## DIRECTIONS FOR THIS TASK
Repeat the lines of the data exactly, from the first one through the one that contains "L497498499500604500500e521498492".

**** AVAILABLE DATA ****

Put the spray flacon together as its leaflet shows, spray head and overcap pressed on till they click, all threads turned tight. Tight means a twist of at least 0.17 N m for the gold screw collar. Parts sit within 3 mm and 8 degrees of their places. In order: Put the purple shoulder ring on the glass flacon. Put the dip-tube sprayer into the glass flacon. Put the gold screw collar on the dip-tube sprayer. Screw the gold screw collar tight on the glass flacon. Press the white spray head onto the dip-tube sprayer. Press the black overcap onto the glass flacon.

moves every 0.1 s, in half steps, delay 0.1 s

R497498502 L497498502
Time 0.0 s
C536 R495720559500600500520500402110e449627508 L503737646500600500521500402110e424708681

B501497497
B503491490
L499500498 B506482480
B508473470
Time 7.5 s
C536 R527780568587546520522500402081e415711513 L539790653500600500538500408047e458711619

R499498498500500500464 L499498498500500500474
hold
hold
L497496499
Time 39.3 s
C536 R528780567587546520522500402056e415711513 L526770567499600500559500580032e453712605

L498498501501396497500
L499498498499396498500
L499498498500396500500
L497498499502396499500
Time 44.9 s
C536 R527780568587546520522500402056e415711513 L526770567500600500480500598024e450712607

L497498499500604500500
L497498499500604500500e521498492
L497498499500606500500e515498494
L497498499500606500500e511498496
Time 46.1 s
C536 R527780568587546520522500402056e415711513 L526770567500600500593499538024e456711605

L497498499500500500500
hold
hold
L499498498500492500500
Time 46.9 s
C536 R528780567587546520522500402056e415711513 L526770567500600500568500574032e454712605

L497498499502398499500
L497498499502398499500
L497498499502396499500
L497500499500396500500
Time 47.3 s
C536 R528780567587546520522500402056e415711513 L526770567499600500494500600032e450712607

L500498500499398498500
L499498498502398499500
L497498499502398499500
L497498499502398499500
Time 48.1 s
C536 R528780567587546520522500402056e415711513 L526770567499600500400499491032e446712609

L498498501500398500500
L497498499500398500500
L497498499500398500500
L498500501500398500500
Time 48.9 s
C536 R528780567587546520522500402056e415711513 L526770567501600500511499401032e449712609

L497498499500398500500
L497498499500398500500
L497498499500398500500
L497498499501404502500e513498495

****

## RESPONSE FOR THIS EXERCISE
Put the spray flacon together as its leaflet shows, spray head and overcap pressed on till they click, all threads turned tight. Tight means a twist of at least 0.17 N m for the gold screw collar. Parts sit within 3 mm and 8 degrees of their places. In order: Put the purple shoulder ring on the glass flacon. Put the dip-tube sprayer into the glass flacon. Put the gold screw collar on the dip-tube sprayer. Screw the gold screw collar tight on the glass flacon. Press the white spray head onto the dip-tube sprayer. Press the black overcap onto the glass flacon.

moves every 0.1 s, in half steps, delay 0.1 s

R497498502 L497498502
Time 0.0 s
C536 R495720559500600500520500402110e449627508 L503737646500600500521500402110e424708681

B501497497
B503491490
L499500498 B506482480
B508473470
Time 7.5 s
C536 R527780568587546520522500402081e415711513 L539790653500600500538500408047e458711619

R499498498500500500464 L499498498500500500474
hold
hold
L497496499
Time 39.3 s
C536 R528780567587546520522500402056e415711513 L526770567499600500559500580032e453712605

L498498501501396497500
L499498498499396498500
L499498498500396500500
L497498499502396499500
Time 44.9 s
C536 R527780568587546520522500402056e415711513 L526770567500600500480500598024e450712607

L497498499500604500500
L497498499500604500500e521498492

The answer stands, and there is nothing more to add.